Hello @nibanks , I have verified the current release (2.3.5) and found the core dump stack is same as earlier which I have shared. Also, we have compiled it using "-Config Debug" and "-Config Release" modes. Both scenarios are having the same core dump call stack.

nibanks commented 7 months ago

SendDataAllocBuffer only has debug asserts (CXPLAT_DBG_ASSERT), so if you're hitting an assert, you must not actually be compiling or running the Release config:

_IRQL_requires_max_(DISPATCH_LEVEL)
_Success_(return != NULL)
QUIC_BUFFER*
SendDataAllocBuffer(
    _In_ CXPLAT_SEND_DATA* SendData,
    _In_ uint16_t MaxBufferLength
    )
{
    CXPLAT_DBG_ASSERT(SendData != NULL);
    CXPLAT_DBG_ASSERT(MaxBufferLength > 0);
    CxPlatSendDataFinalizeSendBuffer(SendData);
    CXPLAT_DBG_ASSERT(SendData->SegmentSize == 0 || SendData->SegmentSize >= MaxBufferLength);
    CXPLAT_DBG_ASSERT(SendData->TotalSize + MaxBufferLength <= sizeof(SendData->Buffer));
    CXPLAT_DBG_ASSERT(
        SendData->SegmentationSupported ||
        SendData->BufferCount < SendData->SocketContext->DatapathPartition->Datapath->SendIoVecCount);
    UNREFERENCED_PARAMETER(MaxBufferLength);
    if (SendData->ClientBuffer.Buffer == NULL) {
        return NULL;
    }
    SendData->ClientBuffer.Length = MaxBufferLength;
    return &SendData->ClientBuffer;
}
PratikKumarSaha commented 7 months ago

But on running in -Config Debug mode, I'm getting the same core dump call stack

nibanks commented 7 months ago

It can't be the same callstack on Release though. What is the callstack on Release?

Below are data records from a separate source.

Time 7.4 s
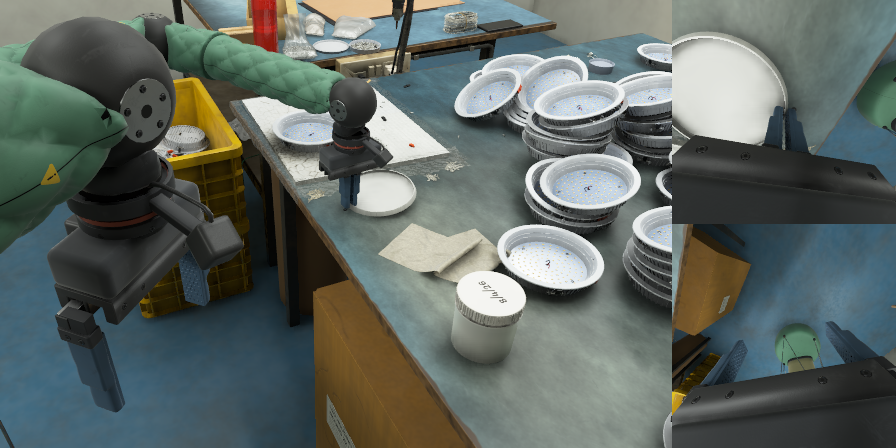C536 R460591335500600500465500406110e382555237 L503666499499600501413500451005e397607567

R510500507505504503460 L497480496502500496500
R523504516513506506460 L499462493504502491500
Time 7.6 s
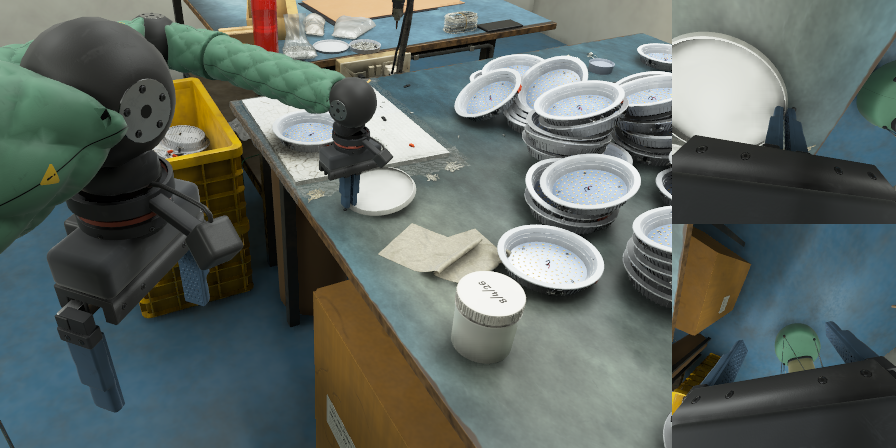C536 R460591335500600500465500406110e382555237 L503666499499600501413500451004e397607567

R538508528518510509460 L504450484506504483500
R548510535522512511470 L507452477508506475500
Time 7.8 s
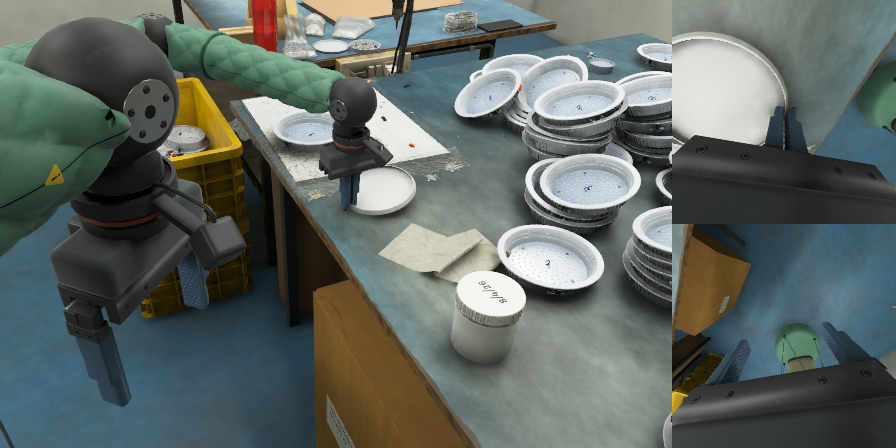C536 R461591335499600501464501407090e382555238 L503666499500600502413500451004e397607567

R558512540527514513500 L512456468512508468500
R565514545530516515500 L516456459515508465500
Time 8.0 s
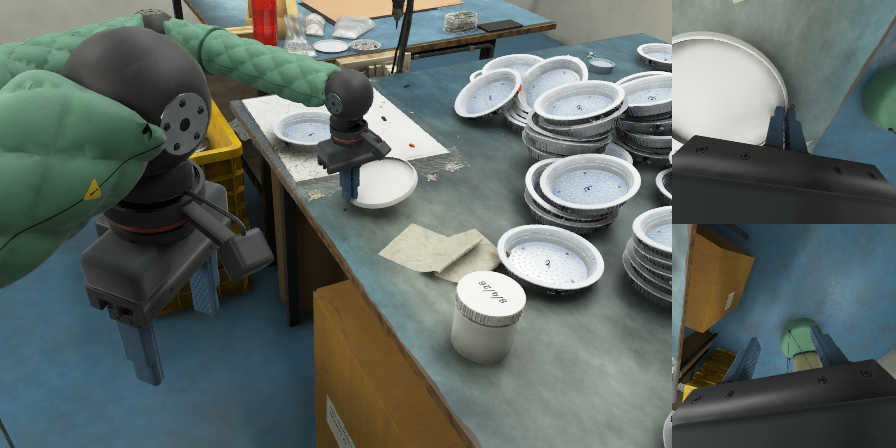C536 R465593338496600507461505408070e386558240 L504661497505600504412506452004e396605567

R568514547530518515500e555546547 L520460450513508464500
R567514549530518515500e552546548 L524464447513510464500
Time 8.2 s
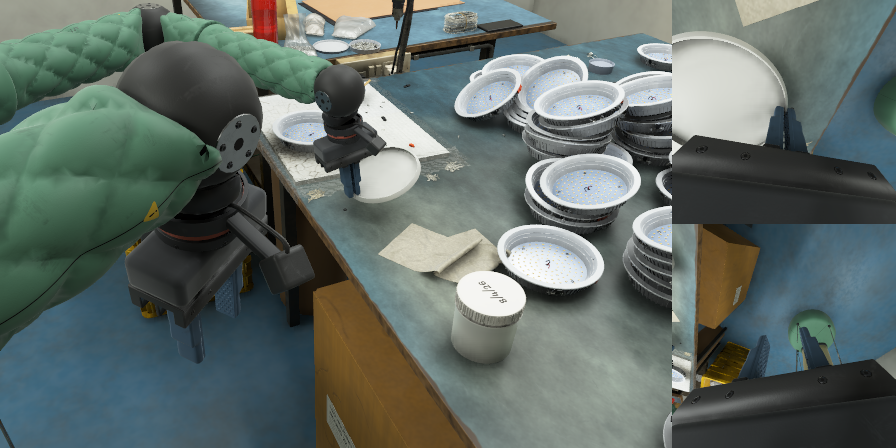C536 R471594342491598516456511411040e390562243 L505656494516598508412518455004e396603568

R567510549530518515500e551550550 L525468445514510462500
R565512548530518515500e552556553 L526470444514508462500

URNOTCharlotte commented 1 month ago

hi nibanks, I also met this issue on my phone Samsung A217M (Android 12), with MsQuic v2.2.4, it's ok. But after I upgraded MsQuic to v2.3.6, this issue occurs. I have tried the releases both v.2.3.4 and v.2.3.5, also failed on my phone. I check the source code of MsQuic v2.3.6, and I think something is wrong in datapath_epoll.c:

  In the CxPlatSendDataFinalizeSendBuffer function:

  if (SendData->SegmentationSupported) {
    SendData->Iovs[0].iov_len += SendData->ClientBuffer.Length;
    if (SendData->SegmentSize == 0 ||
        SendData->ClientBuffer.Length < SendData->SegmentSize ||
        SendData->TotalSize + SendData->SegmentSize > sizeof(SendData->Buffer)) {
        SendData->ClientBuffer.Buffer = NULL;
    } else {
        SendData->ClientBuffer.Buffer += SendData->SegmentSize;
    }
} else {
    struct iovec* IoVec = &SendData->Iovs[SendData->BufferCount - 1];
    IoVec->iov_base = SendData->ClientBuffer.Buffer;
    IoVec->iov_len = SendData->ClientBuffer.Length;
    if (SendData->TotalSize + SendData->SegmentSize > sizeof(SendData->Buffer) ||       <--- it's here
        SendData->BufferCount == SendData->SocketContext->DatapathPartition->Datapath->SendIoVecCount) {
        SendData->ClientBuffer.Buffer = NULL;
    } else {
        SendData->ClientBuffer.Buffer += SendData->ClientBuffer.Length;
    }
}

My phone doesn't support segmentation, the value of "SendData->SegmentSize" is 0, so I think for devices that does't support segmentation the condition below is not sufficient: SendData->TotalSize + SendData->SegmentSize > sizeof(SendData->Buffer)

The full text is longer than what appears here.